The outermost stellar halo of NGC 5128 (Centaurus A): Radial structure^⋆

¹ European Southern Observatory, Karl-Schwarzschild Strasse 2, 85748 Garching, Germany
e-mail: mrejkuba@eso.org
² Department of Physics and Astronomy, McMaster University, Hamilton, ON L8S 4M1, Canada
³ INAF, Osservatorio Astronomico di Padova, Vicolo dell’Osservatorio 5, 35122 Padova, Italy
⁴ University of Tampa, Department of Chemistry, Biochemistry, and Physics, 401 West Kennedy Boulevard, Tampa, FL 33606, USA
⁵ Department of Physics and Astronomy, University of Waterloo, Waterloo, ON N2L 3G1, Canada

Received: 19 May 2021
Accepted: 24 September 2021

Abstract

Context. The extended stellar halos of galaxies contain important clues for investigating their assembly history and evolution.

Aims. We investigate the resolved stellar content and the extended halo of NGC 5128 as a function of galactocentric distance, and trace the halo outward to its currently detectable limits.

Methods. We used Hubble Space Telescope images obtained with the WFPC2, ACS, and WFC3 cameras equipped with F606W and F814W filters to resolve individual red giant branch (RGB) stars in 28 independent pointings across the halo of NGC 5128. The stellar halo analysis for 14 of these pointings is presented here for the first time. Star counts from deep VI color-magnitude diagrams reaching at least 1.5 mag below the tip of the RGB are used to derive the surface density distribution of the halo. The contamination by Milky Way stars is assessed with a new control field, with models, and by combining optical and near-IR photometry.

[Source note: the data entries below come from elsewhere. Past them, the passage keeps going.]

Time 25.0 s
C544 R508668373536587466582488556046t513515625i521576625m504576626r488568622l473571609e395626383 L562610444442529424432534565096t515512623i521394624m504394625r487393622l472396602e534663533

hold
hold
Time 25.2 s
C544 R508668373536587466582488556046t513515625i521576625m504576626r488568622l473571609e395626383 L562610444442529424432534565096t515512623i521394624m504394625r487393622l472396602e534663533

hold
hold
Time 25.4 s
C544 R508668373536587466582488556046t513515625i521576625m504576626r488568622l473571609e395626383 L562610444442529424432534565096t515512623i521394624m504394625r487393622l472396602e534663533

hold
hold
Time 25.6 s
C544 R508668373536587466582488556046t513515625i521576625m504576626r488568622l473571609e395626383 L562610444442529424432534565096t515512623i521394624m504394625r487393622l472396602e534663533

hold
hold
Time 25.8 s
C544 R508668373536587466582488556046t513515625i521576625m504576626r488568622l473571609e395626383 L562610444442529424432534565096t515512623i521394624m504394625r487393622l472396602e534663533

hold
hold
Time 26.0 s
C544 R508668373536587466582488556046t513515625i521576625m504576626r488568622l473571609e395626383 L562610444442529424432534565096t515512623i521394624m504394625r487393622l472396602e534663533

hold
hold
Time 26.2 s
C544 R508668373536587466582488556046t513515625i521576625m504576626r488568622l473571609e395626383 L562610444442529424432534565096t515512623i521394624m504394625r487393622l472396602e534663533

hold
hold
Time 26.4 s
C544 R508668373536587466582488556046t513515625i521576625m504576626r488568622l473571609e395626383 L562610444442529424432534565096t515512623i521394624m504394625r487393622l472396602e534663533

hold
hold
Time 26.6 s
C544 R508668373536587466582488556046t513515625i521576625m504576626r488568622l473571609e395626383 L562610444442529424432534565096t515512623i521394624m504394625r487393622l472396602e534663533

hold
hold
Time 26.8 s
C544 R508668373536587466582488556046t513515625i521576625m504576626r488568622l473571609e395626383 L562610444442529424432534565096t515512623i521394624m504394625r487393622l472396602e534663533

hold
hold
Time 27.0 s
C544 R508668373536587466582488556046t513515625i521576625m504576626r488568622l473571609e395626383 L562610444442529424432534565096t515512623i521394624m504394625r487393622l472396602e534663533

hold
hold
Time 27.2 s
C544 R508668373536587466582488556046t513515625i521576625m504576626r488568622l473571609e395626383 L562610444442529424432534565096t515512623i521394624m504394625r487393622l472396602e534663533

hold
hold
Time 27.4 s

Results. We present a new calibration of the WFC3 F606W + F814W photometry to the ground-based VI photometric system. The photometry shows that the stellar halo of NGC 5128 is dominated by old RGB stars that are present in all fields. The V-band surface brightness of fields changes from 23 to 32 mag arcsec⁻² between the innermost field only 8.3 kpc from the galaxy center to our outermost halo fields, which are located 140 kpc away from the center along the major axis and 92 kpc along the minor axis. Within the inner ∼30 kpc, we also find evidence for a 2 − 3 Gyr old population traced by asymptotic giant branch stars that are brighter than the tip of the RGB. This population contributes only up to 10% in total stellar mass if it is 2 Gyr old, but a larger fraction of 30 − 40% is required if its age is 3 Gyr. The stellar surface density profile is well fit by a classic r^1/4 curve or a simple power-law form ∼r^−3.1 over the full radial range, with no obvious break in the slope, but with large field-to-field scatter. The ellipticity measured from integrated-light photometry in the inner parts, e = (b/a) = 0.77, flattens to e = 0.54 ± 0.02 beyond 30 kpc. Considering the flattening of the outer halo, the projection of the elliptical isophote on the semimajor axis for our most distant field reaches nearly 30 effective radii.